Hello! I have data that I would like to train in a custom model, but I would like to do this without having to save a file to disk/bucket, from a file in memory. I’m using Python and the OpenAI lib, and I’m having some difficulty, time about sending the file, time pointing out the format of the data as wrong. Below the code I’m generating, and if someone has a light, it would help me a lot.
import io, json
import pandas as pd
import openai
OPENIA_KEY = XXXXXXXXXX
def train_new_model(model_name=None, sample_text):
book_df = pd.DataFrame({'text': sample_text})
json_sample = {
"prompt": "page from article",
"completion": "Have many pages on those article - Author: Diego"
}
csv_buffer = io.StringIO()
book_df.to_json(csv_buffer, orient='records', lines=True)

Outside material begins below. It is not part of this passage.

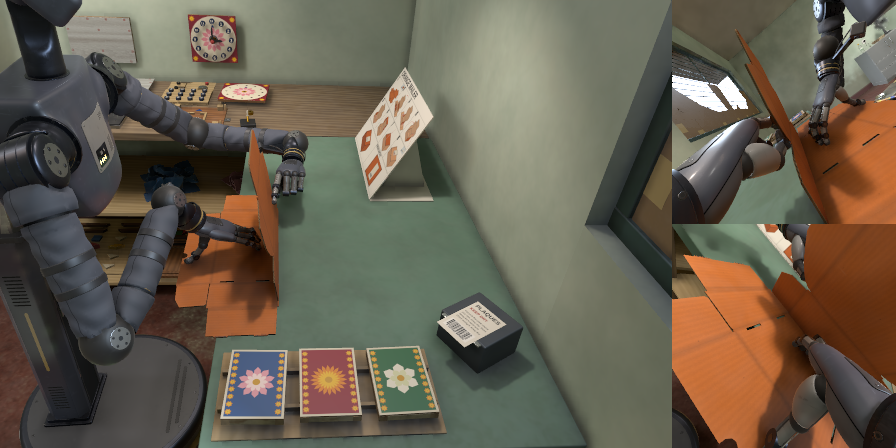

openai.api_key = OPENIA_KEY
new_trained_model = openai.FineTune.create(
training_file=csv_buffer,
model='ada'
)
print(new_trained_model)
I’ve tried using StringIO and BytesIO. Possibly i’m miscreating my object before submitting, but because the documentation and online examples have a lot of misinformation, I ended up kind of lost during this stage of development. Some times I get invalid format errors, or the file that has an incorrect ID…
The purpose of my code is:
1-Receive a long text variable;
2-Create the training object in the correct format;
3-Create or continue training from a model.